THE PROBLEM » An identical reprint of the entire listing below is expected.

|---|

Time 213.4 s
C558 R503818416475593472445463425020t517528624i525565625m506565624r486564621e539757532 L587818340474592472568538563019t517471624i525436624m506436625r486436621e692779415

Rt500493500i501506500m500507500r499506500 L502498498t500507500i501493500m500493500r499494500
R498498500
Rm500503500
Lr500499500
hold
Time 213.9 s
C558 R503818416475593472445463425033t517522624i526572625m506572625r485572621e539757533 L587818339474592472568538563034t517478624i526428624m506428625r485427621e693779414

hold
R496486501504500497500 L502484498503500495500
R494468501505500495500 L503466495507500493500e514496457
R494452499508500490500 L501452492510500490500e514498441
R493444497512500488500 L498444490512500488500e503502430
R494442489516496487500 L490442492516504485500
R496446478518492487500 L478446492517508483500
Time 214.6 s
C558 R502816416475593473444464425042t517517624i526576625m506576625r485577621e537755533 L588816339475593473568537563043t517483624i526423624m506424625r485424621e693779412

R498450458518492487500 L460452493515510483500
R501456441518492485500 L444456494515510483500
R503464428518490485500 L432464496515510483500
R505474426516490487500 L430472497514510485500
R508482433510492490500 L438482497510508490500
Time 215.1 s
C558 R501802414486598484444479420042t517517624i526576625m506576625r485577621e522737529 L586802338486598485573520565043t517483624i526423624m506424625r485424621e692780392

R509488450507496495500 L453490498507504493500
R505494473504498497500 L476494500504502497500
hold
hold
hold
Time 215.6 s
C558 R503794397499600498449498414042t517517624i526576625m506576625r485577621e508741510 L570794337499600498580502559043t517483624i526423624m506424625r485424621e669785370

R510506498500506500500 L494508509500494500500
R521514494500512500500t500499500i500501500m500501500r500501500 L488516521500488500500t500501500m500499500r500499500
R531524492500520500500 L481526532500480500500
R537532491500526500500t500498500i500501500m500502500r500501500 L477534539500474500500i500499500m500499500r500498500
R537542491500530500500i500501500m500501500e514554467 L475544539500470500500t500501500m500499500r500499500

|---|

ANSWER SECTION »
Time 213.4 s
C558 R503818416475593472445463425020t517528624i525565625m506565624r486564621e539757532 L587818340474592472568538563019t517471624i525436624m506436625r486436621e692779415

Rt500493500i501506500m500507500r499506500 L502498498t500507500i501493500m500493500r499494500
R498498500
Rm500503500
Lr500499500
hold
Time 213.9 s
C558 R503818416475593472445463425033t517522624i526572625m506572625r485572621e539757533 L587818339474592472568538563034t517478624i526428624m506428625r485427621e693779414

hold
R496486501504500497500 L502484498503500495500
R494468501505500495500 L503466495507500493500e514496457
R494452499508500490500 L501452492510500490500e514498441
R493444497512500488500 L498444490512500488500e503502430
R494442489516496487500 L490442492516504485500
R496446478518492487500 L478446492517508483500
Time 214.6 s
C558 R502816416475593473444464425042t517517624i526576625m506576625r485577621e537755533 L588816339475593473568537563043t517483624i526423624m506424625r485424621e693779412

R498450458518492487500 L460452493515510483500
R501456441518492485500 L444456494515510483500
R503464428518490485500 L432464496515510483500
R505474426516490487500 L430472497514510485500
R508482433510492490500 L438482497510508490500
Time 215.1 s
C558 R501802414486598484444479420042t517517624i526576625m506576625r485577621e522737529 L586802338486598485573520565043t517483624i526423624m506424625r485424621e692780392

R509488450507496495500 L453490498507504493500
R505494473504498497500 L476494500504502497500
hold
hold
hold
Time 215.6 s
C558 R503794397499600498449498414042t517517624i526576625m506576625r485577621e508741510 L570794337499600498580502559043t517483624i526423624m506424625r485424621e669785370

R510506498500506500500 L494508509500494500500
R521514494500512500500t500499500i500501500m500501500r500501500 L488516521500488500500t500501500m500499500r500499500
R531524492500520500500 L481526532500480500500
R537532491500526500500t500498500i500501500m500502500r500501500 L477534539500474500500i500499500m500499500r500498500
R537542491500530500500i500501500m500501500e514554467 L475544539500470500500t500501500m500499500r500499500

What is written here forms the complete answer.